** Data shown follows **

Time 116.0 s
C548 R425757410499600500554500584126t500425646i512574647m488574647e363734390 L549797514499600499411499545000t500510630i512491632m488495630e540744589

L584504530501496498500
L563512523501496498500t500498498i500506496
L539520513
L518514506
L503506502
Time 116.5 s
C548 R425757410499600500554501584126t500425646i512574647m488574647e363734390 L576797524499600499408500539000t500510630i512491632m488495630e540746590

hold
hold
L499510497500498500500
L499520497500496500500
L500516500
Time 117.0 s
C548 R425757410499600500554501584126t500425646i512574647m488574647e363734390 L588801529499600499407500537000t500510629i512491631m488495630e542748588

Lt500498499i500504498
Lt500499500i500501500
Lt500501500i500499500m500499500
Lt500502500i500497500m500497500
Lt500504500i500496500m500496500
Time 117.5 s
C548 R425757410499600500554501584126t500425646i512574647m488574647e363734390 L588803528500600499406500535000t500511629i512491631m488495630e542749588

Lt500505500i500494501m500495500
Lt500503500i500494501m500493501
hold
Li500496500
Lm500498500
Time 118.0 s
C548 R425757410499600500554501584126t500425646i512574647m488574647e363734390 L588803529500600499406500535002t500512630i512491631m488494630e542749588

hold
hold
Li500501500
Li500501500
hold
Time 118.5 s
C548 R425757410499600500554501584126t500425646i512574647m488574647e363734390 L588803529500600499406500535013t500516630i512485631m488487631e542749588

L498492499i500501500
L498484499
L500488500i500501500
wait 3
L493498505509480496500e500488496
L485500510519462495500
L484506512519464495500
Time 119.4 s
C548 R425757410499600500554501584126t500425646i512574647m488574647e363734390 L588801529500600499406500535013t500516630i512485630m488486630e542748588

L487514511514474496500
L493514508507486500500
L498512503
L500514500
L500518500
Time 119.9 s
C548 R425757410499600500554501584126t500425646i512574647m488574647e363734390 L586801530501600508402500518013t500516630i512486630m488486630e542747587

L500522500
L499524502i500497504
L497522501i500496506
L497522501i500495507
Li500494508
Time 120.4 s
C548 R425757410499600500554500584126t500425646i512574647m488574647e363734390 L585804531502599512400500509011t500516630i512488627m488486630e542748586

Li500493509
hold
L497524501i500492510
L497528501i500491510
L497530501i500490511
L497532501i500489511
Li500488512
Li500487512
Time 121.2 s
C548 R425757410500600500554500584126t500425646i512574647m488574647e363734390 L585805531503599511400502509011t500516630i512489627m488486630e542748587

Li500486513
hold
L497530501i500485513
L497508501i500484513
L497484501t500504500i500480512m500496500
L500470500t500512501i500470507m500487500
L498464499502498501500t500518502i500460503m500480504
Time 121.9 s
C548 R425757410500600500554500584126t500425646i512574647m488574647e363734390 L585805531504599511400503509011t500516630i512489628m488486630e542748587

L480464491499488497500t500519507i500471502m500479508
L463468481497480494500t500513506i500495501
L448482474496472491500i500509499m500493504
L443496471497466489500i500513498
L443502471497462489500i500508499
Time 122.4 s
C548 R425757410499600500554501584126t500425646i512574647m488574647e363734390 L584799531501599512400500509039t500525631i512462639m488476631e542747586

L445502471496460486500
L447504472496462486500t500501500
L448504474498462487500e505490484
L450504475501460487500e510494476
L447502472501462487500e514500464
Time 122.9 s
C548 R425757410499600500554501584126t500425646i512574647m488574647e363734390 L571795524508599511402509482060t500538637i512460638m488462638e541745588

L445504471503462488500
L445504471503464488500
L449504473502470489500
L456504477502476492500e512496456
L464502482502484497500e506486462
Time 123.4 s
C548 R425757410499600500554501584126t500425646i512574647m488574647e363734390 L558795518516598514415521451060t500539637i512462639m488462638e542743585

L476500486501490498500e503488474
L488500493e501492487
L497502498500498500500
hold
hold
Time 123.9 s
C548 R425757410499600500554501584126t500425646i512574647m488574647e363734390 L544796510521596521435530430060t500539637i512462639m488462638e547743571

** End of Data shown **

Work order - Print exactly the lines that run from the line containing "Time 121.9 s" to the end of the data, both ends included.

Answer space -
Time 121.9 s
C548 R425757410500600500554500584126t500425646i512574647m488574647e363734390 L585805531504599511400503509011t500516630i512489628m488486630e542748587

L480464491499488497500t500519507i500471502m500479508
L463468481497480494500t500513506i500495501
L448482474496472491500i500509499m500493504
L443496471497466489500i500513498
L443502471497462489500i500508499
Time 122.4 s
C548 R425757410499600500554501584126t500425646i512574647m488574647e363734390 L584799531501599512400500509039t500525631i512462639m488476631e542747586

L445502471496460486500
L447504472496462486500t500501500
L448504474498462487500e505490484
L450504475501460487500e510494476
L447502472501462487500e514500464
Time 122.9 s
C548 R425757410499600500554501584126t500425646i512574647m488574647e363734390 L571795524508599511402509482060t500538637i512460638m488462638e541745588

L445504471503462488500
L445504471503464488500
L449504473502470489500
L456504477502476492500e512496456
L464502482502484497500e506486462
Time 123.4 s
C548 R425757410499600500554501584126t500425646i512574647m488574647e363734390 L558795518516598514415521451060t500539637i512462639m488462638e542743585

L476500486501490498500e503488474
L488500493e501492487
L497502498500498500500
hold
hold
Time 123.9 s
C548 R425757410499600500554501584126t500425646i512574647m488574647e363734390 L544796510521596521435530430060t500539637i512462639m488462638e547743571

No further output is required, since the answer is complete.